Venía contando. Varios amigos conversábamos en el Teatro Municipal de Trujlllo, allá por 1929, durante un entreacto de las presentaciones de la Chilenita. Desde distanciados corrillos, Luis Valle Goicochea y un periodista principiante que usaba el seudónimo de Juferque, se miraban con notoria ojeriza. En sus adversos sentimientos había una emulación literaria de meses y quince días de rivalidad frente a la Chilenita. La graciosa cantante los trataba considerando su condición de genios embrionarios y de inopes. Ellos se rechazaban como pretendientes. A un arequipeño apellidado Zegarra, hombre de mucho humor cuando no le caía una «nevada» de nostalgia, ocurriósele dar broma aquella noche. Yendo de Juferque a Luvagois de modo invencionero y chismoso, provocó una reacción instantánea. Luis Valle Goicochea empleaba por esos tiempos el seudónimo de Luvagois, aunque todos le decíamos el Lego, pues continuaba siendo un buenazo al que parecía que no iban a caérsele nunca sus candores de seminarista. Juferque era un adolescente, hijo de familia aún, que colaboraba de modo ocasional en los periódicos locales. El cuento que Zegarra echó al imponderable Lego y al desprevenido Juferque fue exactamente el mismo. Dijo a cada cual que el otro llamábale imbécil y se jactaba, además, de ser preferido por la Chilenita. Con voz susurrante y grave, severo el gesto, Zegarra impresionó a los dos muchachos. Según su parecer, estaban «involucrados en ofensa». Esta fue rápidamente sometida a un improvisado tribunal. Ahí mismo, el entonces llamado Gordo Porras, ahora director de La Industria, el también entonces llamado Chandengo Rebaza, ahora profesor universitario, y yo, dictaminamos que tratábase de una grave cuestión de honor que debía ser resuelta por medio de duelo. El lance fue concertado para cuando acabara la función y, habiendo sonado el timbre, entramos a disfrutar de la última serie de canelones y bailes de la Chilenita.

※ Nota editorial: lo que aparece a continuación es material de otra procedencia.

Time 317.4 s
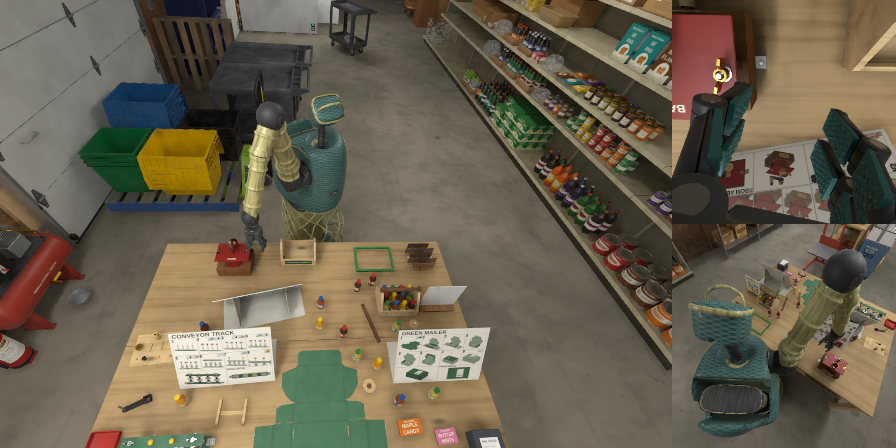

Terminado el espectáculo teatral, comenzó el duelístico. El Narigón Giner, empresario a quien motejábamos así porque servía de asiento a unas desaforadas narices que daban verosimilitud al personaje de Rostand, fue a sacar de la utilería del teatro, dos pistolones de fogueo. Tenían mucha beligerancia, pues en los escenarios provincianos todavía grasaban los dramones de Echegaray, Linares Rivas y autores parecidos. Ponían obras llamadas La garra, Mancha que limpia. En suma, obras a las que en la jerga teatral decíanles «fuertes». Cuando en ellas no moría alguien, a causa de balazo, o mejor dicho fogonazo, salido de uno de aquellos pistolones, eran de discutible originalidad y carecían de «fuerza». Con sus temibles armas, fieramente cargadas sólo con pólvora, el Narigón incorporóse a cuantos ya nos habíamos agolpado en la puerta del teatro. Pululábamos allí quienes asistimos al embrollo inicial y otros que, por haberse anoticiado del duelo, querían verlo, inclusive la Chilenita y su marido. Todos tratábamos de contener, la risa, menos el Lego Valle y Juferque, los que naturalmente mantenían el aire grave de quienes van a jugarse la vida. En cinco o seis taxis, partimos hacia las ruinas de Chanchán, clásico lugar de duelos trujillanos.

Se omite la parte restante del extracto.